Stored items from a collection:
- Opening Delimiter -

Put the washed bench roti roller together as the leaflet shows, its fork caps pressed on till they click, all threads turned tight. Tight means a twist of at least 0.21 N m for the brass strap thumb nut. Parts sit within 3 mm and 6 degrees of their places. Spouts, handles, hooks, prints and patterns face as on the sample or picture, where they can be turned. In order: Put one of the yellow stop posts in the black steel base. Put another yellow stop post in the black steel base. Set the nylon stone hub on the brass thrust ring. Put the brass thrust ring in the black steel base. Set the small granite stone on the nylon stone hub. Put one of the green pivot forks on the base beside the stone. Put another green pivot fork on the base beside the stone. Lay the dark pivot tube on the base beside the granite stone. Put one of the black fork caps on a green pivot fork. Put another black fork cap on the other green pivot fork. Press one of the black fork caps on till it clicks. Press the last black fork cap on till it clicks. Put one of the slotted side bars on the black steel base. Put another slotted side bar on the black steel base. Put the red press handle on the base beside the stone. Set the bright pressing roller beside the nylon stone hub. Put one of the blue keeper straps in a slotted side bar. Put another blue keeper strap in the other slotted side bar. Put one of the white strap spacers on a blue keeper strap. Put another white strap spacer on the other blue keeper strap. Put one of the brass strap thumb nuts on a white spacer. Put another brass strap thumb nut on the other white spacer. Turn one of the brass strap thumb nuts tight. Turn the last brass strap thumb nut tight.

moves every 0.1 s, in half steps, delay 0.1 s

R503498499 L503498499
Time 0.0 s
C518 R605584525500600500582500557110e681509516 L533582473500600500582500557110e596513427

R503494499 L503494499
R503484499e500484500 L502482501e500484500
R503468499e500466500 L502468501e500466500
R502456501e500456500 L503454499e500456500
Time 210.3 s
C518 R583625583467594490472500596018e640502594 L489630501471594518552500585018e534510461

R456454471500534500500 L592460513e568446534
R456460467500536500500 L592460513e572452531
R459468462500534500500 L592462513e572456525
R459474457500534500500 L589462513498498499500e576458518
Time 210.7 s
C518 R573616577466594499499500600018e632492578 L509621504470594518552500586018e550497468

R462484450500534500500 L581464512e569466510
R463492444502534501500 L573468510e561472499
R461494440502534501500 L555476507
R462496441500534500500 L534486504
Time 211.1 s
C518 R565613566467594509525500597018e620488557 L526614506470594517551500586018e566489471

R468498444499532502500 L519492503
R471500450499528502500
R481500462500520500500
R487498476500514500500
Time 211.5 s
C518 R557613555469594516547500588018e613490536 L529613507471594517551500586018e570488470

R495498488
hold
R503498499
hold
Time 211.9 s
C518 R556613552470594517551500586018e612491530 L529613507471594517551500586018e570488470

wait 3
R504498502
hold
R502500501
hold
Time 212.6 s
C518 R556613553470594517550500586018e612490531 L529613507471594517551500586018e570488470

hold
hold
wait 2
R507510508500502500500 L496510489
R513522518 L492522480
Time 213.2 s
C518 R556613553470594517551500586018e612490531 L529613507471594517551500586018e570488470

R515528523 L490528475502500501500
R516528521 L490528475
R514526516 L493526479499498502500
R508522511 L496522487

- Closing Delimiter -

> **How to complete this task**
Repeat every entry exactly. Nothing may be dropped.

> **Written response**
Put the washed bench roti roller together as the leaflet shows, its fork caps pressed on till they click, all threads turned tight. Tight means a twist of at least 0.21 N m for the brass strap thumb nut. Parts sit within 3 mm and 6 degrees of their places. Spouts, handles, hooks, prints and patterns face as on the sample or picture, where they can be turned. In order: Put one of the yellow stop posts in the black steel base. Put another yellow stop post in the black steel base. Set the nylon stone hub on the brass thrust ring. Put the brass thrust ring in the black steel base. Set the small granite stone on the nylon stone hub. Put one of the green pivot forks on the base beside the stone. Put another green pivot fork on the base beside the stone. Lay the dark pivot tube on the base beside the granite stone. Put one of the black fork caps on a green pivot fork. Put another black fork cap on the other green pivot fork. Press one of the black fork caps on till it clicks. Press the last black fork cap on till it clicks. Put one of the slotted side bars on the black steel base. Put another slotted side bar on the black steel base. Put the red press handle on the base beside the stone. Set the bright pressing roller beside the nylon stone hub. Put one of the blue keeper straps in a slotted side bar. Put another blue keeper strap in the other slotted side bar. Put one of the white strap spacers on a blue keeper strap. Put another white strap spacer on the other blue keeper strap. Put one of the brass strap thumb nuts on a white spacer. Put another brass strap thumb nut on the other white spacer. Turn one of the brass strap thumb nuts tight. Turn the last brass strap thumb nut tight.

moves every 0.1 s, in half steps, delay 0.1 s

R503498499 L503498499
Time 0.0 s
C518 R605584525500600500582500557110e681509516 L533582473500600500582500557110e596513427

R503494499 L503494499
R503484499e500484500 L502482501e500484500
R503468499e500466500 L502468501e500466500
R502456501e500456500 L503454499e500456500
Time 210.3 s
C518 R583625583467594490472500596018e640502594 L489630501471594518552500585018e534510461

R456454471500534500500 L592460513e568446534
R456460467500536500500 L592460513e572452531
R459468462500534500500 L592462513e572456525
R459474457500534500500 L589462513498498499500e576458518
Time 210.7 s
C518 R573616577466594499499500600018e632492578 L509621504470594518552500586018e550497468

R462484450500534500500 L581464512e569466510
R463492444502534501500 L573468510e561472499
R461494440502534501500 L555476507
R462496441500534500500 L534486504
Time 211.1 s
C518 R565613566467594509525500597018e620488557 L526614506470594517551500586018e566489471

R468498444499532502500 L519492503
R471500450499528502500
R481500462500520500500
R487498476500514500500
Time 211.5 s
C518 R557613555469594516547500588018e613490536 L529613507471594517551500586018e570488470

R495498488
hold
R503498499
hold
Time 211.9 s
C518 R556613552470594517551500586018e612491530 L529613507471594517551500586018e570488470

wait 3
R504498502
hold
R502500501
hold
Time 212.6 s
C518 R556613553470594517550500586018e612490531 L529613507471594517551500586018e570488470

hold
hold
wait 2
R507510508500502500500 L496510489
R513522518 L492522480
Time 213.2 s
C518 R556613553470594517551500586018e612490531 L529613507471594517551500586018e570488470

R515528523 L490528475502500501500
R516528521 L490528475
R514526516 L493526479499498502500
R508522511 L496522487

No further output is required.